Christopher Vaughn, a 32-year-old former private investigator who specialized in cyber-
crime detection and computer security, lived with his wife and their three children in Oswego,
Illinois, a suburban community of 30,000 west of Chicago. His 34-year-old wife Kimberly had
just earned a college degree in criminal justice administration. In preparation for a weekend
excursion to a water park in downstate Springfield, the couple and their children--Abigayle 12,
Cassandra 11, and Blake 8--had arisen early on June 14, 2007. That morning, at 5:40,
Christopher Vaughn, standing near his vehicle parked on the shoulder of Interstate 55 in
Channahon Township, Illinois, waved down a motorist. Vaughn had been shot in the left wrist
and left thigh. His wife Kimberly and their three children were inside the 2004 Ford Expedition.
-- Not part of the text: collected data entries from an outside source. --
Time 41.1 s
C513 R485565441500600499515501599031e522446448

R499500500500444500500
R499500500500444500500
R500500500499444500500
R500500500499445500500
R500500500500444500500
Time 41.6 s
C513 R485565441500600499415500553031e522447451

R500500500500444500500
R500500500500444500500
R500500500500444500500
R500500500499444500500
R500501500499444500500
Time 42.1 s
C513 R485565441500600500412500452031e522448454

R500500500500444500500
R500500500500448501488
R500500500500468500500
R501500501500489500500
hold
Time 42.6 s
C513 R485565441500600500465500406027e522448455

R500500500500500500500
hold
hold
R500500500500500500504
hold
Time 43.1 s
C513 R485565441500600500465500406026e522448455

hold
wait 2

They had been shot to death. The motorist called 911. Christopher Vaughn's gunshot injuries
turned out to be glancing bullet wounds that were minor. After being treated and discharged from
a hospital in Joliet, he submitted to questioning by officers with the Illinois State Police. Vaughn
said that his wife had asked him to pull off the road because she was feeling ill. After bringing
the car to a stop, he climbed out of the vehicle to check on the luggage tied to the rack on the
roof of the SUV. When he got back into the vehicle she shot him twice with a pistol. Wounded,
he managed to get out of the Ford without being hit again. Once out of her line of fire, he heard
the gun go off several times from inside the vehicle. When he returned to the SUV to check on
his family, he found that his wife had murdered the children, and had turned the gun on herself.
None of the detectives questioning Vaughn bought the murder-suicide scenario. They were
convinced he had murdered his family, then strategically shot himself. The officers didn't know
why this seemingly rational but emotionless man had committed mass murder, or how they
would be able to prove it without an eyewitness, or a confession. This case looked like a cold-
blooded mass murder committed by a killer with nerves of steel. According to the Will County
forensic pathologist who performed the autopsies, Kimberly Vaugh had been shot under the chin.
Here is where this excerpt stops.